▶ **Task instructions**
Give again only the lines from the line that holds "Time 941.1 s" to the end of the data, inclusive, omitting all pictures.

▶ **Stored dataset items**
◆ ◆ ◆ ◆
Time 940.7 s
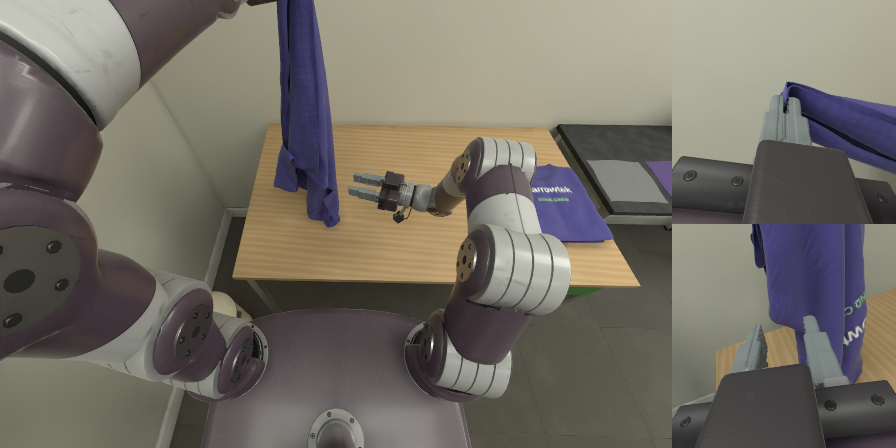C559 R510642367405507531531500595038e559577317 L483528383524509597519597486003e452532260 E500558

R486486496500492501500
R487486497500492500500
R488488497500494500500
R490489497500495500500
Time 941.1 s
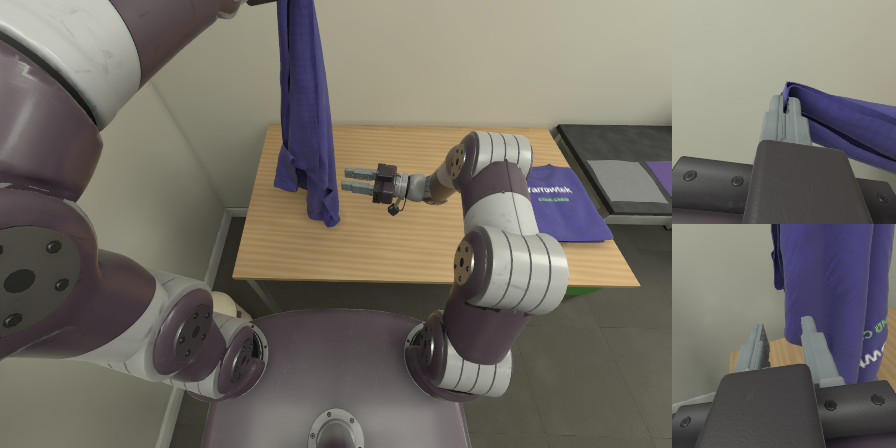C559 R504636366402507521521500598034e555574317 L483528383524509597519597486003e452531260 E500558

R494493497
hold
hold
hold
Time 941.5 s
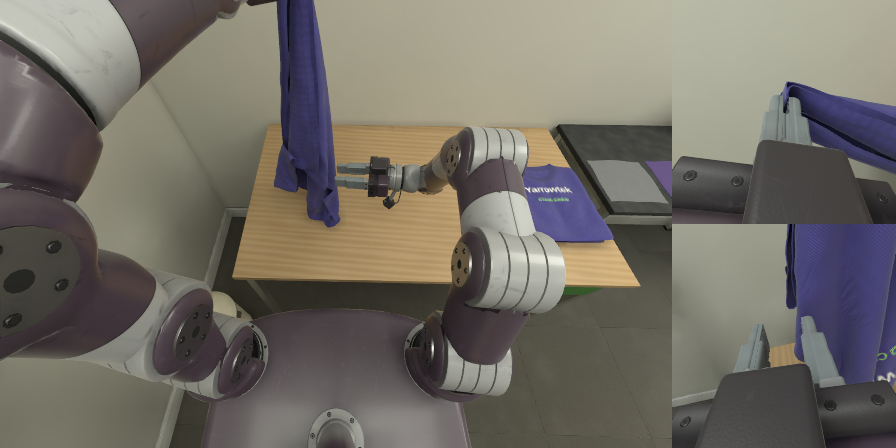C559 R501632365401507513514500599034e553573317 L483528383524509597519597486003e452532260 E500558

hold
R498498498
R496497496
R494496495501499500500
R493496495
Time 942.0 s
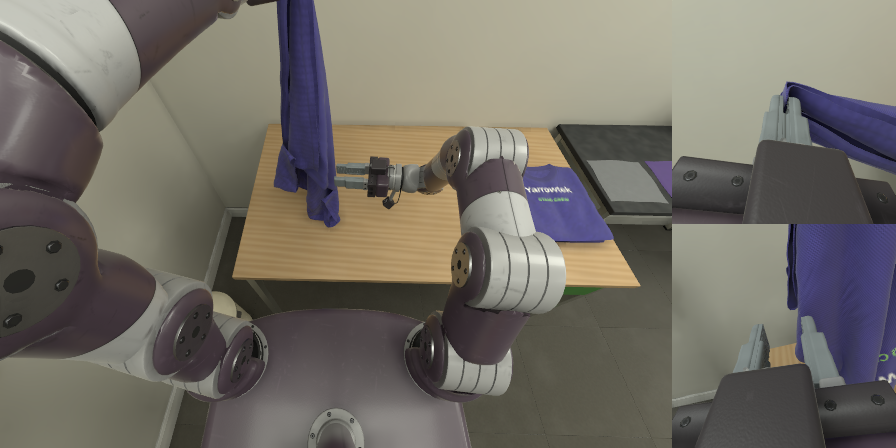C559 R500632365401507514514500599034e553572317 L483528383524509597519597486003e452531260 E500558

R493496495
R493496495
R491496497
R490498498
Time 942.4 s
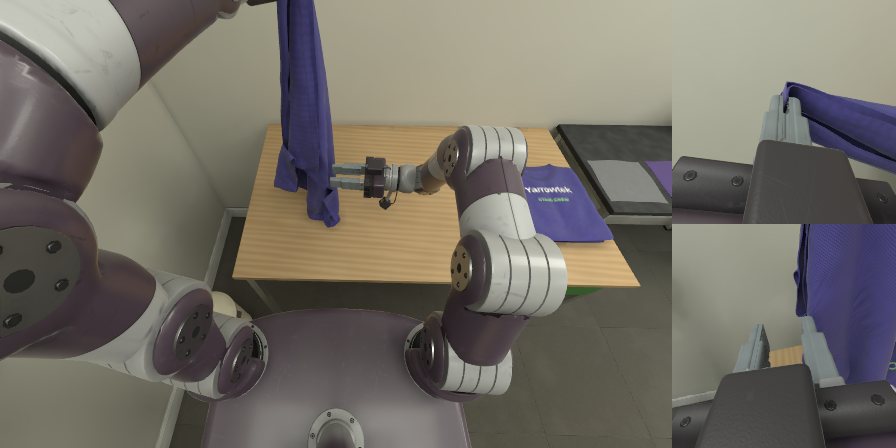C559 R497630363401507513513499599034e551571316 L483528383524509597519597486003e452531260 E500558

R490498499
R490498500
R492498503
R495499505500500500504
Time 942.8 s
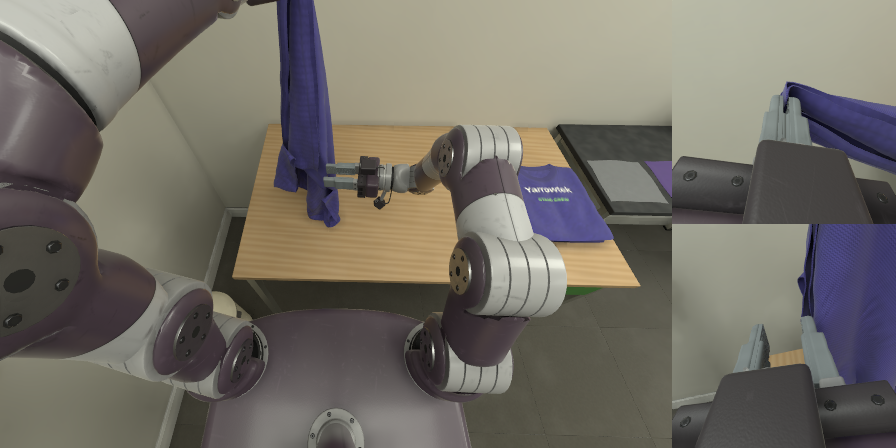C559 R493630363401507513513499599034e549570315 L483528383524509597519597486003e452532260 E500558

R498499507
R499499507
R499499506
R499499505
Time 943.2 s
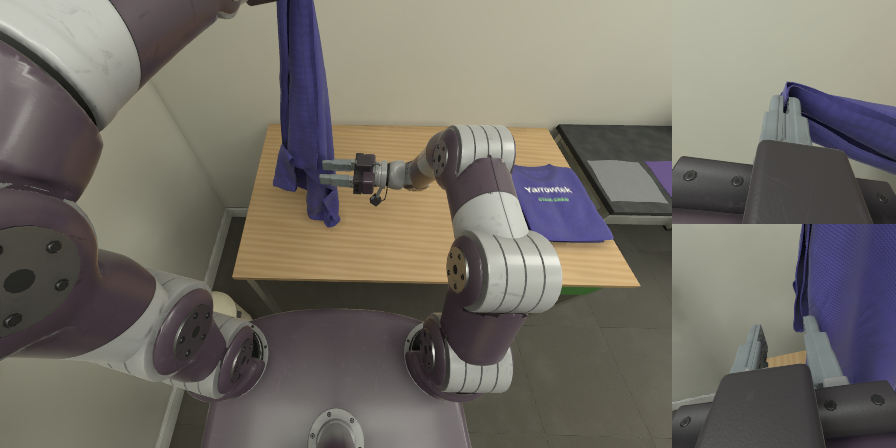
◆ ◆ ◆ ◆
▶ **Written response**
Time 941.1 s
C559 R504636366402507521521500598034e555574317 L483528383524509597519597486003e452531260 E500558

R494493497
hold
hold
hold
Time 941.5 s
C559 R501632365401507513514500599034e553573317 L483528383524509597519597486003e452532260 E500558

hold
R498498498
R496497496
R494496495501499500500
R493496495
Time 942.0 s
C559 R500632365401507514514500599034e553572317 L483528383524509597519597486003e452531260 E500558

R493496495
R493496495
R491496497
R490498498
Time 942.4 s
C559 R497630363401507513513499599034e551571316 L483528383524509597519597486003e452531260 E500558

R490498499
R490498500
R492498503
R495499505500500500504
Time 942.8 s
C559 R493630363401507513513499599034e549570315 L483528383524509597519597486003e452532260 E500558

R498499507
R499499507
R499499506
R499499505
Time 943.2 s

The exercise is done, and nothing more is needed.